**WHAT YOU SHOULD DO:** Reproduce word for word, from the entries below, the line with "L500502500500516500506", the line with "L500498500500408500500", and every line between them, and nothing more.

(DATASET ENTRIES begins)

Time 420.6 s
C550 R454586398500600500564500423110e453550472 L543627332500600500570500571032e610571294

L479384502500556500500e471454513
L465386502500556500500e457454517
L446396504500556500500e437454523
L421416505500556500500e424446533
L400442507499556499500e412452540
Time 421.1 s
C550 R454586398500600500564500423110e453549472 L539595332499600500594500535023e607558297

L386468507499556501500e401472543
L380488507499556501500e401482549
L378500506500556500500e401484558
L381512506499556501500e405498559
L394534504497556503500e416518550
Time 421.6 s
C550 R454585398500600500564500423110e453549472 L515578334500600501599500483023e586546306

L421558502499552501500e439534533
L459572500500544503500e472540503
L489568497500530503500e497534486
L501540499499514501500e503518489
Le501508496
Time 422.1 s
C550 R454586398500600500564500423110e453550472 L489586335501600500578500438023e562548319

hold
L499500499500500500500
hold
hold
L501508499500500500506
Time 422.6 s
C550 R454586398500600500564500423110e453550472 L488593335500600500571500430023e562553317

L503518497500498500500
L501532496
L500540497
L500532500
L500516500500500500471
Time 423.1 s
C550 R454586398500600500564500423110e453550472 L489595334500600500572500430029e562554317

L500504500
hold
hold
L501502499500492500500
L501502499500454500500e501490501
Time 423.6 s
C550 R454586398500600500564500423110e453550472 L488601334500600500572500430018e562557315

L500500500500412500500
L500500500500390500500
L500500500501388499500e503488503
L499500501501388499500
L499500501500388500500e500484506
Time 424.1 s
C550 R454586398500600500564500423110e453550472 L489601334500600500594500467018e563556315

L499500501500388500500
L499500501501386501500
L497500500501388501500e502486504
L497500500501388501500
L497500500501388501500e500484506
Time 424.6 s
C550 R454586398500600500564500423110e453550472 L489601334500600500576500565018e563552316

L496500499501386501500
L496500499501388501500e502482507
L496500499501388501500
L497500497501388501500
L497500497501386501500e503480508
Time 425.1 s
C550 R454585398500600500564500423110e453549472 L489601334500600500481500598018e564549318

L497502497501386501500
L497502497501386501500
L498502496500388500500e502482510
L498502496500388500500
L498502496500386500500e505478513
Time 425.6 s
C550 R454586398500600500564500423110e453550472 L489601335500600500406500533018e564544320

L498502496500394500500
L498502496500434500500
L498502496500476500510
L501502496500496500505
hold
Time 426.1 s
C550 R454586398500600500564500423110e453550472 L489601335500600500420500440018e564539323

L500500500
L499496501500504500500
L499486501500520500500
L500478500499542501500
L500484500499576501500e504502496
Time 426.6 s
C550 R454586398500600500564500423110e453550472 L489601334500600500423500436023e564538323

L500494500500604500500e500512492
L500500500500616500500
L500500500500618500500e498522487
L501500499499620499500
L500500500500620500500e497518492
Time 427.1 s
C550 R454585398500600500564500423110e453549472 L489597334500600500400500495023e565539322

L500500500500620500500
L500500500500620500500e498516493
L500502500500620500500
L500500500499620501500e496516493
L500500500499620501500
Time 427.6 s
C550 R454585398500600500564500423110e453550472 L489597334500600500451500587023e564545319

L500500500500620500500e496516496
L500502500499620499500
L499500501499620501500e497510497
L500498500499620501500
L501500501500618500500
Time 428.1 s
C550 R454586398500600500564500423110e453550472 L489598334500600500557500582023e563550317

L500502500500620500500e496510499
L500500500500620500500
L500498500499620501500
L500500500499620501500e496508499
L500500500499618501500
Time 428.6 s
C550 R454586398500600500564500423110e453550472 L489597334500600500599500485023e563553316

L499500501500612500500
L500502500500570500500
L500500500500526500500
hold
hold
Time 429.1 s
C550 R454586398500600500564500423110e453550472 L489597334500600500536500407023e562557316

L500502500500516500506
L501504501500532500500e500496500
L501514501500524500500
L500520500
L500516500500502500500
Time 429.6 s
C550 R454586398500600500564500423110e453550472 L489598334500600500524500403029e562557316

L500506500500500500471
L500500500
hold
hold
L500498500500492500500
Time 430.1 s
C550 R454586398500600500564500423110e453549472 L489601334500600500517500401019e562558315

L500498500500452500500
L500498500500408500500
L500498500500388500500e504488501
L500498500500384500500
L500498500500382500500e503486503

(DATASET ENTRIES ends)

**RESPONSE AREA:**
L500502500500516500506
L501504501500532500500e500496500
L501514501500524500500
L500520500
L500516500500502500500
Time 429.6 s
C550 R454586398500600500564500423110e453550472 L489598334500600500524500403029e562557316

L500506500500500500471
L500500500
hold
hold
L500498500500492500500
Time 430.1 s
C550 R454586398500600500564500423110e453549472 L489601334500600500517500401019e562558315

L500498500500452500500
L500498500500408500500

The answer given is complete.